Con un’idea così, sarebbe potuto venir fuori un pezzo alla Brecht! E, invece, quel a cui si assiste è un rimbalzo di battute: volutamente crude – in romanesco: cosa azzeccata, dato che il riferimento è proprio alla capitale – ad impietosamente squarciare un velo su una realtà violenta, furiosa, becera, reattiva, ma forse solo tratteggiata, in i dialoghi smozzicati, che solo a tratti lasciano affiorare frammenti di trama. Se sanno anche toccare le corde dell’ironia e strappare una risata, non affondano, però, dentro ai persanaggi, che rischiano così di esaurirsi in sterili clichet: il ragazzo di borgata che si fa tirare in mezzo dalla band… la ragazza rom, brutta, zoppa – e pure epilettica! -, che nessuno ha voluto e s’è trovata venduta in moglie ad un vecchio vedovo padre-padrone. Poi si cerca di dar loro un tono: così se per Mariana s’inventa una passione bambina per la danza, infranta dalla caduta da un muretto durante il gioco infantile, che l’ha resa storpia – che ci vien tirata fuori a spizzichi e bocconi: annegata in tutto quel procrastinare di un dire inutilmente urticante ed inconcludente – ; la storia di Francesco, invece, ci vien rivelata – quasi alla fine – in quell’unica efficace immagine visivo-narrativa – voci fuori scena – nella vertigine da sostanza stupefacente. Torna in mente il verso di “Princesa” di De André: “Una vertigine di anestesia…”,in quella dose sparatasi in vena, dopo aver deciso di lasciarla scappare; ma, qui, la vertigine è quella di un drago: forse solo un modo per definire un giovane che vincente non lo è – né tale si sente –, ma che da tale in qualche modo si comporta nel momento in cui riesce a strapparsi di dosso tutti quei condizionamenti, che lo imprigionavano nei lacci del branco.

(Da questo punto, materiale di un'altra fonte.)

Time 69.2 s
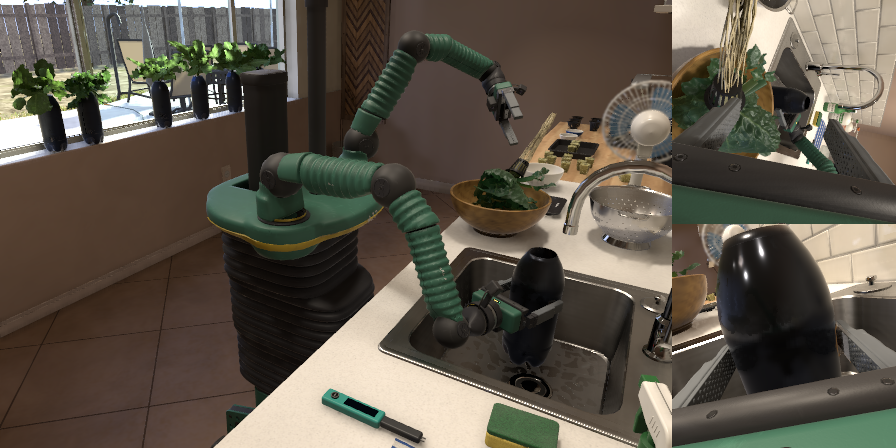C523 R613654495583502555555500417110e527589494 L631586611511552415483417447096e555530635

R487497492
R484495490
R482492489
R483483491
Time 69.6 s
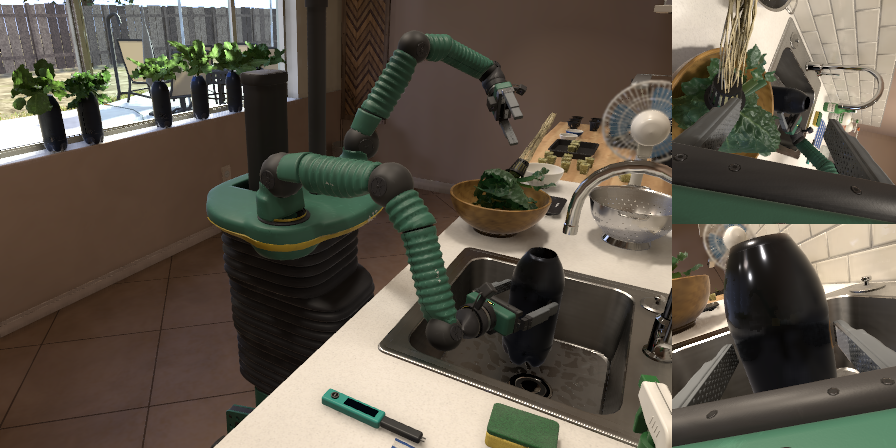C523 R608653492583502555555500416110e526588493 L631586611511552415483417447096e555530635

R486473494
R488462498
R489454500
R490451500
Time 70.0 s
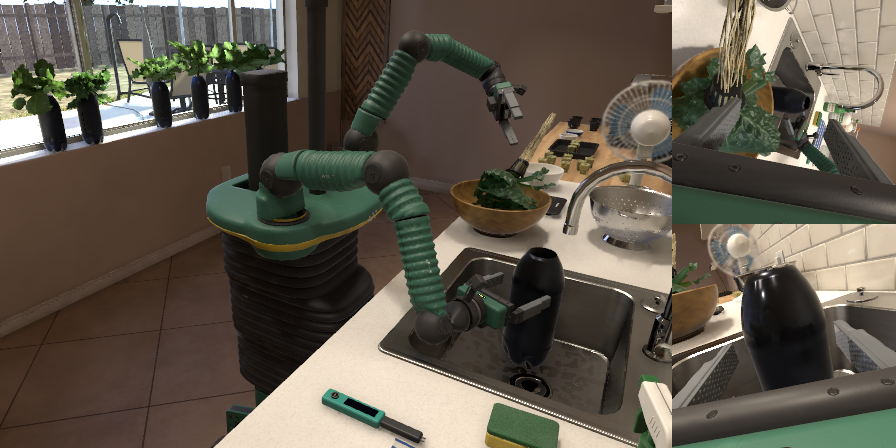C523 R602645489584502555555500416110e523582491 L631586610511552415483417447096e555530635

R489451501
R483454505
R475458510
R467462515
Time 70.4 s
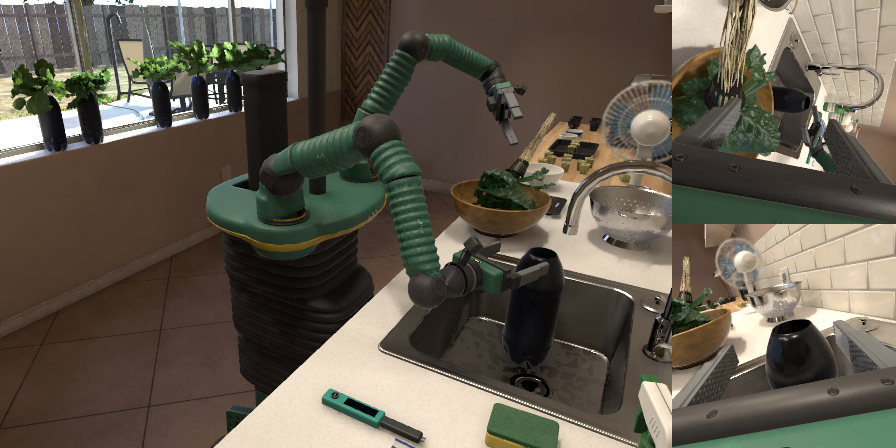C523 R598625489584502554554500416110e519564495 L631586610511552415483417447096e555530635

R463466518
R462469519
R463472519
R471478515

Buona la regia: pulita e fatta mi movimenti scenici che scaturiscono da reali pulsioni dei protagonisti, con poche concessioni all’onirico, che pure – quando arriva – scende come una carezza, senza snaturare. Belle anche le luci: ed i bui/i ‘rossi’ nelle scene più allusive.

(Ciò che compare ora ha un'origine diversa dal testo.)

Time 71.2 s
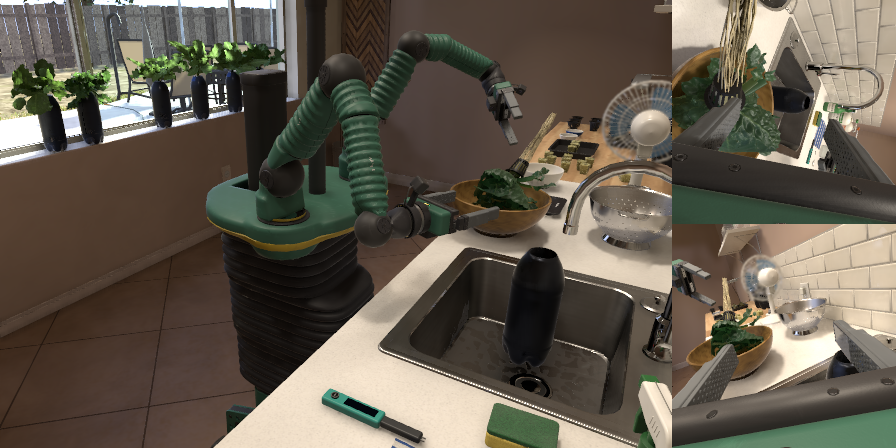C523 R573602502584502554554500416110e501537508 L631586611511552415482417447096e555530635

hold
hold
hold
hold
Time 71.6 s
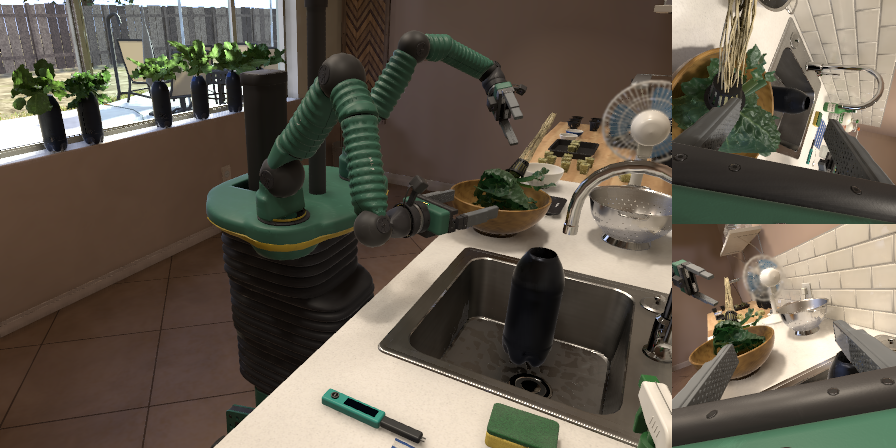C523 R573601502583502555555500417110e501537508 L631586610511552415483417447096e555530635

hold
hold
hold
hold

Evocativa anche la scena d’inizio: quella saracinesca che gira su se stessa ed ogni volta ci mostra un differente membro di questa società: ognuno cristallizzato in un prototipo, ognuno come intrappolato nel sembrar un manichino, piuttosto che nell’essere. Nel resto del racconto forse un po’ troppo splash di sangue: specie nella scena del generale delle SS… Ma due attori senz’altro all’alteza di personaggi tanto estremi.

Se solo si fosse osato di più…

Invece forse si è puntato troppo a far irrompere il tuono dell’accadimento su una piattezza narrativa, che, oltre che sfiancare il pubblico per l’inconcludenza e mancanza di senso, non l’ha sostenuto, accompagnandolo nella crescita del clinamen drammaturgico.